Temporary C++ amnesia 8|

[DKant]

void main()
{
int i=5;

i=(++i)/(i++);

cout<<i;
}

Simple one. But the result I expected was 1 while the actual thing is 2. So what exactly am I forgetting here?

 

[NikhilVerma]

This is simple....
Do you see the i++ part...

it's like this ++i makes the value of i 6
then iafter the division make the division of 6 with 6 and you get one...
which is stored in i
then the ++ makes it two....

Tell me if you didn't understand....

 

[sakumar79]

The answer is simple
i=(++i)/(i++)
First, ++i => i=6
Then, i++=> use six, and AT THE END OF THIS STATEMENT, ADD 1 to i
i=6/6=1
NOW, add 1 to i =>i=2

Hope that helps...
Arun

 

[NikhilVerma]

Dang the odds !!!!!

We made replies at the exact same time !!!
and in the similar fashion!!!

 

[harmax]

whatever the value of i the answer is 2




obviously

 

[DKant]

Ahh!

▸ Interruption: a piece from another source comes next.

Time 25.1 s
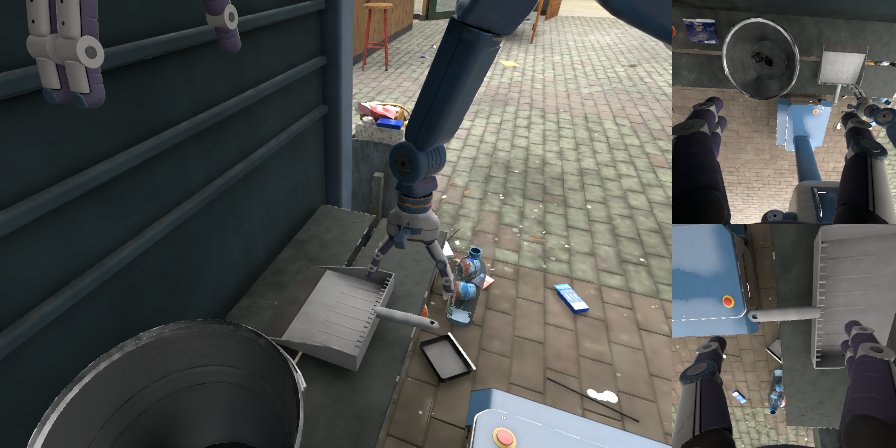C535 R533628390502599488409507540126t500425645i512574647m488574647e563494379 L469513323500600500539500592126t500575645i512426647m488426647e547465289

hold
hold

That's what I forgot. i++. Thanx a ton m8!

 

[harmax]

how come the division operator has higher precedence than '(' ?

 

[sakumar79]

Hi Nikhil,
It sure was a coincidence... What are the odds, 2 people posting the answer at the same time and in similar manner!!!

Harmax,
If you read my post or Nikhil's post carefully, and rework with any value of i manually, u will see the reason. It is not that division has higher priority over '(', but that it has higher priority over post-increment operator.

DKant,
Glad we could help...

Arun